Beyond Relevance: Finding Evidence in a Fraction of the Time
Lighthouse goes beyond linear review to help a global technology company make its case to the IRS.
Download the case studyKey Actions
- Targeting critical case documents with Key Document Identification rather than performing linear review on the whole document set.
- Identifying key events that took place within specific hours, by applying advanced linguistic modelling to overcome challenges presented by multiple time zones and different time stamp formats within email traffic.
Key Results
- 1.5 million total documents reduced to roughly 37,500.
- Results in 100-500% less time and at 90-240% lower cost than linear review.
Building a Case for Tax-Exempt Lunches
A global technology company was facing IRS scrutiny over the complementary lunches the company provided to staff. Full-time workers were comped the meals because, the company claimed, staff were required to respond to emergencies during lunch hours. The IRS was dubious of that claim and inclined to consider the lunches a taxable benefit.
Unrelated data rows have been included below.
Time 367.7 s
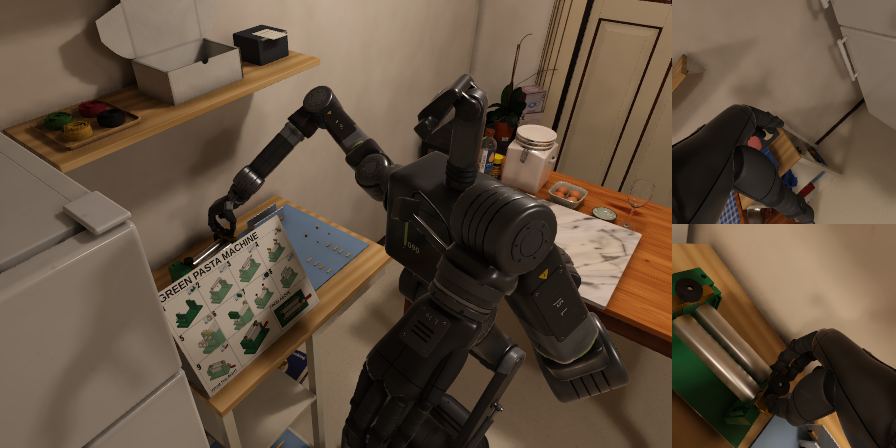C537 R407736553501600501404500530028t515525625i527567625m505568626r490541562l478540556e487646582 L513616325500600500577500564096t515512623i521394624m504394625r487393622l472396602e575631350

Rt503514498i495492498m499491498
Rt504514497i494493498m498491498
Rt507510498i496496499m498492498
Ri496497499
To prevent the meals from being taxed, the company needed to demonstrate to the IRS that, over a two-year period, at least 50% of employees at its San Francisco office had in fact responded to an emergency between the hours of 11 a.m. and 2 p.m. local time. For evidence, the company had 1.5 million documents—mostly emails—pertaining to about 1,000 employees.
The company reached out to Lighthouse for help finding the best case-building documents within those 1.5 million. Lighthouse offered its Key Document Identification service. Rather than prioritize documents for linear review, the Lighthouse team promised to identify the most valuable and evidential documents—and do so in less time and at a lower cost.
Hacking Through the Haystack
The Lighthouse team eliminated less-valuable documents in stages. First, they used an advanced algorithm to remove junk and duplicative documents, reducing the document set to 943,000 (a 38% reduction). Among those, the team targeted San Francisco employee names and emails, which brought the total down to 484,000 (an additional 49% reduction).
From here, the team employed nuanced, multi-layered linguistic search techniques to zero in on the most necessary and informative documents. Along the way, Lighthouse encountered a number of challenges that would have thwarted other search tools and teams.
One of these was the knot of different time stamps attached to emails: the last in time email in every thread was converted to Coordinated Universal Time (UTC), while every previous email in the thread was stamped according to the local time zone of the sender. The Lighthouse team circumvented this by searching the emails’ metadata, which converted all times to UTC. Using this metadata, the team was able to search using a single timeframe (6 to 9 p.m. UTC, corresponding with 11 a.m. to 2 p.m. Pacific).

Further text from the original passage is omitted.